- Kuttikole Location in Kerala, India Kuttikole Kuttikole (India)
- Coordinates: 12°29′0″N 75°12′0″E﻿ / ﻿12.48333°N 75.20000°E
- Country: India
- State: Kerala
- District: Kasaragod

Government
- • Type: Panchayati Raj (India)
- • Body: Kuttikole Grama Panchayat

Area
- • Total: 20.94 km^{2} (8.08 sq mi)

Population (2011)
- • Total: 7,057
- • Density: 337.0/km^{2} (872.9/sq mi)

Languages
- • Official: Malayalam, English
- Time zone: UTC+5:30 (IST)
- PIN: 671541
- Vehicle registration: KL-14
- Nearest city: Kasaragod
- Lok Sabha constituency: Kasaragod
- Climate: hot and humid (Köppen)

= Kuttikole =

Kuttikole is a village and Gram Panchayat in the Kasaragod district in the Indian state of Kerala.

==Demographics==
As of 2011 Census, Kuttikole village had a population of 7,057 with 3,444 males and 3,613 females. Kuttikole village has an area of 20.94 km2 with 1,657 families residing in it. The average female sex ratio was 1049 lower than the state average of 1084. 10.4% of the population in the village was under 6 years of age. Kuttikole had an average literacy of 87% lower than the state average of 94%; male literacy was 91% and female literacy was 83.1%.

== Education ==
Nine educational institutions are located in Kuttikole: Manadukam GUPS, Karuvadakam AUPS, Kuttikole AUPS, Thavanath GLPS, Bethurpara ALPS, Maryapuram St. Mary's ALPS, Sankarampady ACNMALPS, Bandadka GHSS, and Bethurpara GHSS.

==Economy==
Kuttikole has an agricultural economy and produces rubber, rice, vegetables, pulses and tubers, coconut, and spices. It has a tropical climate, with hot and humid weather most of the year.

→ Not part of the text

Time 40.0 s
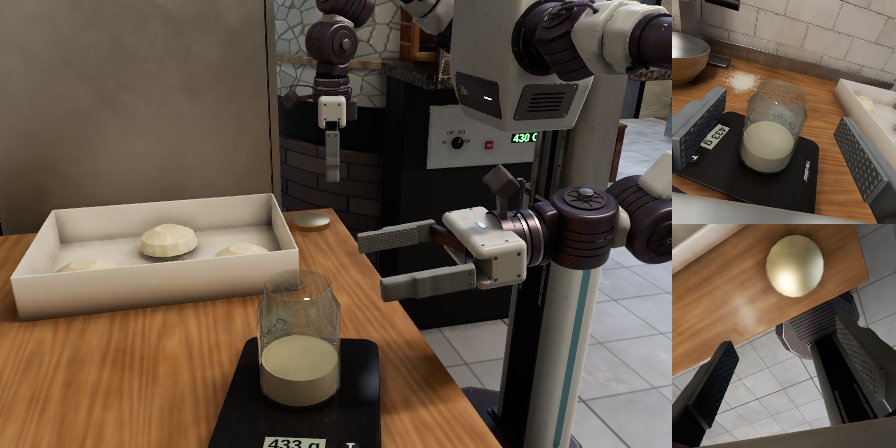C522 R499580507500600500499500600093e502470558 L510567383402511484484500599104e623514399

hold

The economy is becoming more dependent on the construction sector and small industries.

== Politics ==
Kuttikole Panchayat is politically a part of Udma Assembly constituency under Kasaragod Loksabha.

==Infrastructure==
The village has facilities such as a fire station, liquor shops, hospitals, and telephones.

==Transportation==
This village is connected to the state of Karnataka through Panathur. A 20 km road from Panathur to Sullia in Karnataka offers access to Bangalore and Mysore. Places in Kerala can be accessed by national highway along the coastline and through the Kerala state highway. The nearest airport is Mangalore International Airport, which is 48.02 km from Kuttikole. Kannur international Airport and Calicut are also accessible.

The nearest railway station is Bekal Fort, 16.02 km from Kuttikole.